Deux imams, le vendredi

Un élément qui explique peut-être le  faible encadrement pour les musulmans, dont le nombre est pourtant aussi élevé que les catholiques. Aux EPO, deux imams se relaient pour assumer la prière du vendredi. Mais contrairement aux aumôniers qui sont présents sur le terrain quatre jours par semaine, ces derniers ne sont pas reconnus de manière officielle.

«Actuellement, on est en pleine discussion sur l’offre faite aux musulmans. Pour l’instant, il y a un problème, car il y a un manque de moyens pour les imams. Ces personnes sont des bénévoles qui exercent à côté de leur activité professionnelle. Ils viennent à peine 45 minutes et ils doivent courir de la prison préventive de la Croisée (située un peu plus loin que le pénitencier) à Bochuz», relève Philippe Cosandey.

L’aumônier ajoute également qu’il est difficile d’avoir une offre adaptée à tous, car comme les chrétiens, les musulmans ne composent pas un bloc uniforme. «Il y a notamment  des musulmans d’Afrique du Nord ou des Balkans.  Ce n’est pas les mêmes pratiques.»

Légitimer les compétences

En attendant de trouver de réelles solutions, les aumôniers se chargent donc de jongler avec la diversité religieuse. Un travail qui demande beaucoup d’engagement,  mais qui n’est pas toujours reconnu à sa juste valeur, comme le note l’étude du FNS.

C’est pourquoi, selon les chercheurs, pour légitimer les compétences de ces personnes, il serait nécessaire d’encourager dans toute la Suisse des formations comme celles de l’Université de Berne. En effet, celle-ci propose depuis 2009 au sein de sa Faculté de théologie, un master spécialement destiné à l’exercice du métier d’aumônier.

Un bagage utile dans un contexte institutionnel parfois dur à gérer pour les intervenants religieux. «La plus grande difficulté dans notre métier, c’est l’interaction avec le système carcéral. Car on travaille avec des outils qui sont la parole, la confiance, la solidarité, l’écoute et on doit agir dans un système qui parle sécurité, danger, risque de récidive», souligne Daniel Levasseur.

L’étude qui se penche sur l’exercice des religions en prison, a été réalisée par des chercheurs du Programme national de recherche PNR 58. Le PNR 58, «Collectivités religieuses, Etat et société» se concentre sur l’évolution du paysage religieux en Suisse.

Il étudie notamment l’intégration des nouvelles collectivités religieuses, l’entente entre les différentes religions, ainsi que du rapport de l’Etat aux diverses religions.

Le PNR 58, a été approuvé par le Conseil fédéral le 2 décembre 2005. Il a été doté d’un montant de 10 millions de francs. Les différents travaux scientifiques sont en cours depuis l’été 2007.
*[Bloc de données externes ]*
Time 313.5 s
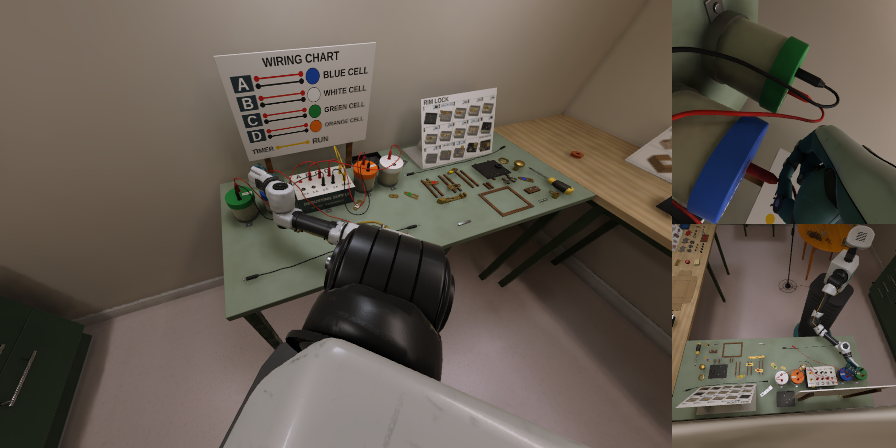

Le PNR 58 réunit 28 projets interdisciplinaires qui rassemblent des chercheurs de milieux divers, allant de la sociologie aux sciences économiques, en passant par la pédagogie et les sciences de la communication.

Source: PNR 58

Formation. En Suisse romande, il n’existe pas de formation spécifique destinée à l’exercice du métier d’aumônier. Cependant, il existe des pré-requis.  Pour les catholiques, comme pour les protestants, l’aumônier doit avoir étudié la théologie et être au bénéfice d’une formation au ministère pastoral, d’une durée de trois ans.

En outre, dans le canton de Vaud, la  formation pastorale à l’écoute et à la communication (CPT) proposée par le service d’aumônerie du CHUV, est quasiment obligatoire

Rémunération. Les aumôniers sont rémunérés par leurs églises respectives qui reçoivent pour cela des subventions cantonales.
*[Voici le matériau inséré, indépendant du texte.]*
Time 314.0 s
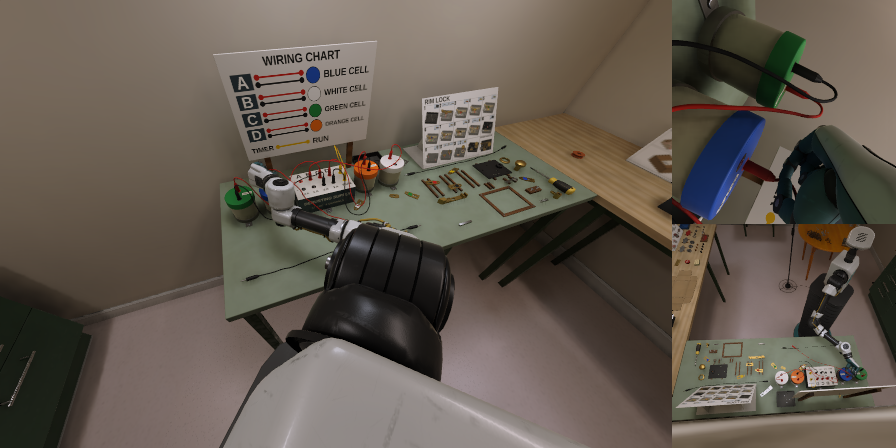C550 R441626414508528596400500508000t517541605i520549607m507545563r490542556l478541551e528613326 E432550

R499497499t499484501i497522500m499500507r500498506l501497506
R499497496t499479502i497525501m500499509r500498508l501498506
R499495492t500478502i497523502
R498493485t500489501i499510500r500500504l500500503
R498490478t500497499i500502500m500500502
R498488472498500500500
Pratique. Les aumôniers sont là pour écouter les détenus, mais leur action est totalement indépendante du suivi pénal du prisonnier. Ainsi, les aumôniers ne participent pas aux évaluations du détenu. Les entretiens sont confidentiels.
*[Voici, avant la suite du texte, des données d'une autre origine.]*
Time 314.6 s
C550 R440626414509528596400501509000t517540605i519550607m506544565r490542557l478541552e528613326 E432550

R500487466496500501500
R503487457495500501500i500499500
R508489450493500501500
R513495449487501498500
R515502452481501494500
Présence. Pour exemple, aux Etablissements de la Plaine de l’Orbe (EPO), les aumôniers vont à la rencontre des détenus sur rendez-vous, mais aussi en se promenant dans les couloirs. Ainsi, ils sentent si des détenus ont envie de leur parler. Aux EPO, les deux aumôniers sont présents le mardi, le jeudi, le samedi, pour rencontrer les nouveaux arrivants et le dimanche pour donner le culte.